The Raman spectrum of sample 2 is shown in Figure 4b. The strongest peak appears near 1332 cm⁻¹, which is characteristic of the sp³ bonding structure of diamond. The Raman intensity around 1330 cm⁻¹ is commonly used as an indicator for evaluating the quality of diamond films [20], and under appropriate process parameters, micrometer-scale diamond films typically exhibit a pronounced peak at this position. In contrast, the relative intensities of the D band, G band, and trans-polyacetylene-related peaks are relatively weak, indicating that the sample consists predominantly of micrometer-grained diamond and that the deposited film exhibits high structural quality.
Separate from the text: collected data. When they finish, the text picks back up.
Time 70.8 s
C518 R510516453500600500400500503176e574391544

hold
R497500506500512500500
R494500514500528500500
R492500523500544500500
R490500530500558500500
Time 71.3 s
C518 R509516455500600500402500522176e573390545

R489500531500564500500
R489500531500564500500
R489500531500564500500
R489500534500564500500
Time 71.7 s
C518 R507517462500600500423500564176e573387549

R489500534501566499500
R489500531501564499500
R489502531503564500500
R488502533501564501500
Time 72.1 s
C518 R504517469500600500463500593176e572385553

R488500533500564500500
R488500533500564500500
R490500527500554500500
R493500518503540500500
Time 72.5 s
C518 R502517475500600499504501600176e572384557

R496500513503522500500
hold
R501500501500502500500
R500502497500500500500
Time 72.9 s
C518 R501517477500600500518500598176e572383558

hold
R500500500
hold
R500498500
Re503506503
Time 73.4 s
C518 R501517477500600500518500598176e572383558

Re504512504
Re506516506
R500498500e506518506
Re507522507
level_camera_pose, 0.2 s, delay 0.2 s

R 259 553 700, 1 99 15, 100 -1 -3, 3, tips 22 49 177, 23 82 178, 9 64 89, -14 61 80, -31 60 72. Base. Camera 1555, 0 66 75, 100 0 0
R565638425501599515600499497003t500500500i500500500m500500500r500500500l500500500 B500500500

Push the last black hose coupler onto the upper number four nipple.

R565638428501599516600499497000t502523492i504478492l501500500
The Raman spectrum of sample 3 is shown in Figure 4c. The most intense peak is located near the diamond characteristic peak at 1332 cm⁻¹, indicating that the sample prepared under these conditions consists predominantly of micrometer-grained diamond. The relative intensities of the D band, G band, and trans-polyacetylene-related peaks are comparatively weak, further confirming the high quality of the deposited diamond film.

To provide a rigorous assessment, the peak positions, shifts, and FWHM values were calculated (

Table 2. Raman peak assessment.

Sample	Peak (cm−1)	Shift	FWHM (cm−1)	Quality
Sample 1 (Spherical)	1330.5	−1.5	12.4	Nanocrystalline
Sample 2 (Pyramidal)	1332.2	+0.2	4.5	High Quality
Sample 3 (Prismatic)	1332.1	+0.1	5.1	High Quality

). The broader FWHM (full width at half maximum) in sample 1 (12.4 cm⁻¹) quantitatively confirms its nanocrystalline nature and higher internal stress state. This morphology evolution aligns with the ‘Synthetic Growth Concept’ [21], where high renucleation rates promote twin formation and modify the bonding state.

To further corroborate the structural findings from Raman spectroscopy, X-ray diffraction (XRD) patterns are shown in Figure 5. All samples exhibit characteristic diffraction peaks corresponding to the (111) and (220) planes of cubic diamond, confirming high crystallinity. This structural verification complements the Raman analysis.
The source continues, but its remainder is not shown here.